A couple of weeks ago, Jean-Francois Roy twote:
Format strings should be localizable. But that opens you to format string exploits. No win?
— Jean-Francois Roy (@jfroy) 6 januari 2013
Actually, there’s a conceptually simple win: don’t let your format strings determine the byte-level interpretation of data. Especially without bounds.
I mean, duh. Who’d do something so obviously stupid? Well, unfortunately, the C standard library does, and its example has been followed all too many times. I contend that printf()
-style formatting is broken and its use should be considered a bug.
In order for this idea to have any chance of taking off, there needs to be a replacement which is at least as convenient as printf()
-style formatting. That gives us three goals: safety, convenience, and easy internationalization. To get the ball rolling, I have prototyped such a thing for Objective-C, called JATemplate. It looks like this:
NSUInteger quantity = 1057; NSString *item = @"apples"; NSString *message = JATExpand(@"Number of {item}: {quantity}.", item, @(quantity));
Given an English locale, this expands to Number of apples: 1,057. In a Swedish locale, given an appropriate Localizable.strings file, it might produce Antal apples: 1 057. Oh, well. Implicit i18n can’t do everything for you, so let’s try this:
NSUInteger quantity = 1057; NSString *item = JATExpand(@"apples"); NSString *message = JATExpand(@"Number of {item}: {quantity}.", item, @(quantity));
It works, but, always using the plural leads to unnecessarily stilted language. Let’s fix that:
NSUInteger quantity = 1057; NSString *item = JATExpand(@"apple{quantity|plural:s}", @(quantity)); // If we were dealing with birds, we might write @"{quantity|plural:goose;geese}". NSString *message = JATExpand(@"We have {quantity} {item}.", item, @(quantity)); // sv.lproj/Localizable.strings "We have {quantity} {item}." = "Vi har {quantity} {item}."; "apple{quantity|plural:s}" = "äpple{quantity|plural:n};"
Vi har 1 057 äpplen.
For reference, here’s an equivalent using Foundation string formatting:
NSUInteger quantity = 1057; NSString *item; if (quantity == 1) { item = NSLocalizedString(@"apple", @"Singular name for item "apple"."); } else { item = NSLocalizedString(@"apples", @"Plural name for item "apple"."); } NSString *formattedNumber = [NSNumberFormatter localizedStringFromNumber:@(quantity) numberStyle:NSNumberFormatterDecimalStyle]; NSString *format = NSLocalizedString(@"We have %1$@ %2$@.", @"We have <quantity> <item>."); NSString *message = [NSString stringWithFormat:format, formattedNumber, item];
Well, near equivalent. For many languages, English-like pluralization is insufficient. JATemplate’s powerful plur:
operator (modelled on Mozilla’s plural-handling system) supports many more languages with no extra code.
What we’ve seen so far
- Templates can refer to variables by name, but only variables specified at the call site. (There is also a positional syntax –
{0}
,{1}
etc. – for referring to expressions.) Variable names inside boxing expressions can be used (@(quantity)
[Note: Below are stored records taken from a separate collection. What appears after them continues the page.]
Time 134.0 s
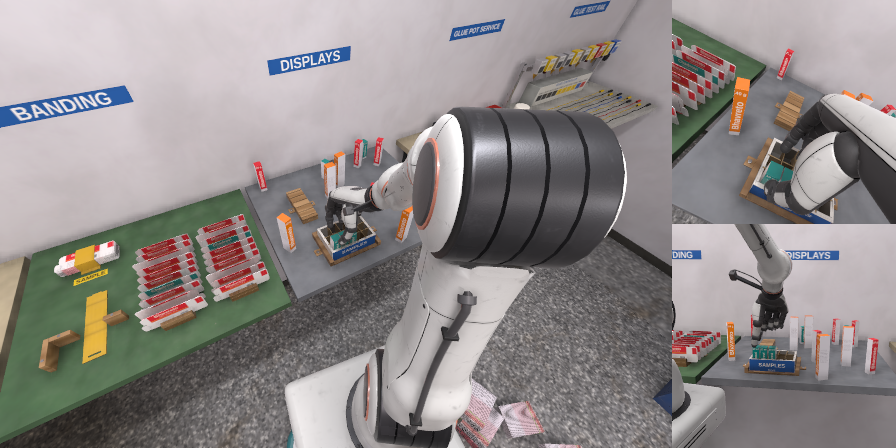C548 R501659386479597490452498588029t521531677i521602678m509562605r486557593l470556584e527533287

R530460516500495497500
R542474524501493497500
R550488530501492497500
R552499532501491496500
). When using names, the order variable are specified in doesn’t matter (third example). - By default, templates are localized through Localizable.strings. (There are variants that take a string file name and optionally a bundle, as with
NSLocalizedString()
, andJATExpandLiteral()
which doesn’t attempt to localize the template.) - Variable names or indices can be followed by a pipe and a formatting operator, which may take arguments. (Formatting operators can be chained:
{number|round|num:spellout|uppercase}
turns 41.5 into FORTY-TWO.) - By default, numbers are formatted in a locale-sensitive way using
NSNumberFormatterDecimalStyle
. (There are operators for various other formatting options, includingnum:noloc
for “computer-style” numbers,num:memorybytes
andnum:filebytes
wrappingNSByteCountFormatter
, and arbitraryNSNumberFormatter
format strings can be used as well.)
Here is a more complex example, from a unit test:
unsigned myKittenCount = 1; unsigned myGooseCount = 7; unsigned yourKittenCount = 3; unsigned yourGooseCount = 1; NSString *expansion = JATExpand(@"I have {myKittenCount|num:spellout} kitten{myKittenCount|plural:s}. You have {yourKittenCount|num:spellout} kitten{yourKittenCount|plural:s}. I have {myGooseCount|num:spellout} {myGooseCount|plural:goose;geese}. You have {yourGooseCount|num:spellout} {yourGooseCount|plural:goose;geese}.", @(myKittenCount), @(myGooseCount), @(yourKittenCount), @(yourGooseCount));
It expands to I have one kitten. You have three kittens. I have seven geese. You have one goose.
What we’ve not seen
There are several operators I haven’t mentioned. They’re listed in the header. There are also some glaring holes.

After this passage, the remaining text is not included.